A Ritchie Boy
“O Lord,” prays the optimist, “please make bad people good and good people … interesting!”
Linda Kass’s lovely novel in stories may be an answer to the optimistic reader’s prayer. A Ritchie Boy is a generous, interesting group portrait centered around the appealing character of Eli Stoff (based on Kass’s own father), first introduced as a fifteen-year-old Jewish refugee who escapes along with his parents from their increasingly dangerous native Vienna to a new life in the United States, shortly after the Anschluss begins to shatter their world in 1938.
Kass tells Eli’s story along with those of his friends and family—and some enemies—in twelve linked short stories that build up to a short novel. This format enables her to shift point of view quite smoothly, so we see World War II unfold through the eyes of various other characters besides Eli, including his Austrian schoolmate, Toby; his American buddy, Hershel; his anxious mother, Lila; his Polish bride-to-be, Tasa; his wandering cousin, Arthur; and his wedding photographer, Eleanor.
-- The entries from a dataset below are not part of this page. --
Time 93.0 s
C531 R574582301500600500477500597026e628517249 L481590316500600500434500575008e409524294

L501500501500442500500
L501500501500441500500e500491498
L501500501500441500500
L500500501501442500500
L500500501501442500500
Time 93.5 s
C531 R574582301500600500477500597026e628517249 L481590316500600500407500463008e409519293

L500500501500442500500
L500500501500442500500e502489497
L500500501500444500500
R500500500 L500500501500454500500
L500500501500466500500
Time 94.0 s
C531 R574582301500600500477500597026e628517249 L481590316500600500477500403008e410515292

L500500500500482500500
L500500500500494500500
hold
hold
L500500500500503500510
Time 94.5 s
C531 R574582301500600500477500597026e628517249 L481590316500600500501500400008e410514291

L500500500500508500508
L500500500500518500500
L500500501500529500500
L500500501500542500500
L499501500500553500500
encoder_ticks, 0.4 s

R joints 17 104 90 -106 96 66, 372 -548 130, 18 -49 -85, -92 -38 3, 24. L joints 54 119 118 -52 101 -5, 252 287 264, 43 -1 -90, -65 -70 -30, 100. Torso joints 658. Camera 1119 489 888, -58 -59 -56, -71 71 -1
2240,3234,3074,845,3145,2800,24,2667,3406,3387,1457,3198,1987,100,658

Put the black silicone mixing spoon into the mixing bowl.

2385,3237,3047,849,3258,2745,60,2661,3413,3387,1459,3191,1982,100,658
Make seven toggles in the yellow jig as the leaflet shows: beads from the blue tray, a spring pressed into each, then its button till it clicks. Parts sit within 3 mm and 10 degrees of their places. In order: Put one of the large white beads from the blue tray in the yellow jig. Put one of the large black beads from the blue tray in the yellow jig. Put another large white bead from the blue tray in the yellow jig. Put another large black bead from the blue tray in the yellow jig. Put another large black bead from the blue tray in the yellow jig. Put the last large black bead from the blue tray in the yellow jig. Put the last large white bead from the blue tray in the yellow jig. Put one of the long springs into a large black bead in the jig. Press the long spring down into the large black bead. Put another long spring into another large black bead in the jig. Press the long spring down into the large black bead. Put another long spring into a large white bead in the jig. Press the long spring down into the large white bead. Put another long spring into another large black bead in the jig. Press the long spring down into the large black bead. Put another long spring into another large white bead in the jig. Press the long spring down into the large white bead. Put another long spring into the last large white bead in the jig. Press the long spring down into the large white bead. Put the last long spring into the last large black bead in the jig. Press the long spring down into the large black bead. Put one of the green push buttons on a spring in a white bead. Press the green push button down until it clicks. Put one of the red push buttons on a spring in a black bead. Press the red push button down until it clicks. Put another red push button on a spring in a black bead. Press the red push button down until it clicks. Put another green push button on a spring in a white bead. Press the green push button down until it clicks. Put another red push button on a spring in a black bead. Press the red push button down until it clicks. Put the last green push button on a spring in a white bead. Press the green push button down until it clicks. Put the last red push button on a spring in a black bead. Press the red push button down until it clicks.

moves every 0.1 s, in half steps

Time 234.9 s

Eli becomes a “Ritchie Boy” when he’s drafted and trained in army intelligence at Camp Ritchie in Maryland: he use his native German and psychological penetration (and his kind heart) as a translator and interrogator in the later stages of the war, and then he returns to his new American home in Columbus, Ohio for the rest of his well-spent life.
Bad things happen to these good people. Kass doesn’t shy away from the horrors of exile, anti-Semitism, genocide, and war. But she also presents a strong case for stubbornly opposing that darkness with tolerance, decency, friendship, love, and hope.